La danse classique est le sujet principal de Ballerina, il fallait la sublimer à l’écran. Le couple de chorégraphes et danseurs étoiles Aurélie Dupont et Jérémie Bélingard ont fait vivre l’expérience de la danse classique dans le film. « On a commencé par tester la « motion capture », avoue Laurent Zeitoun, en habillant une danseuse, en l’occurrence Aurélie Dupont, avec des capteurs qui transmettaient à l’ordinateur les points de mouvement. Etrangement, les premiers rendus offraient une sensation d’inertie alors que c’était le calque fidèle de ce que faisait la danseuse. On a rapidement abandonné cette option ». Plus de tournage sur fond vert, place à l’animation classique en keyframe !

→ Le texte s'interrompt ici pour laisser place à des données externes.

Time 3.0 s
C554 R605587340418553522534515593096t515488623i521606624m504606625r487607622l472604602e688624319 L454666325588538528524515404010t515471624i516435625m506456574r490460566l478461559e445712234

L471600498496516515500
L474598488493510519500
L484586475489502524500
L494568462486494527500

Mais avec de vraies chorégraphies comme l’explique Aurélie Dupont : « Jérémie et moi avons choisi des rythmiques et imaginé la chorégraphie jusqu’au plus petit détail, comme l’assiette que l’héroïne Félicie  fait valser dans la cuisine de l’orphelinat ou le coup de balai qu’elle passe sur la scène en faisant une pirouette ! J’ai dansé toutes les scènes, tous les personnages. Félicie ou sa rivale Camille ont le même âge mais ne s’expriment pas de la même façon : la première est instinctive, passionnée ; la seconde est technique, froide, parfois sans respiration ». Et l’animation s’appuiera sur ces références pour sublimer la chorégraphie, et accentuer la dramaturgie en exagérant les mouvements. « Il y a des mouvements irréalisables dans la vie, souligne Jérémie Bélingard. Par exemple, le pas extraordinaire de Félicie n’existe pas et le tour sur elle-même qui se termine en grand écart ne peut être exécuté que par un garçon. On a dynamisé des mouvements en les accélérant ou on a ralenti des sauts pour qu’ils prolongent l’impression d’être suspendus.  Dans la grande scène d’affrontement entre Félicie et Camille, il est physiquement impossible de sauter d’un siège à l’autre ou au-dessus des marches du grand escalier de l’Opéra ».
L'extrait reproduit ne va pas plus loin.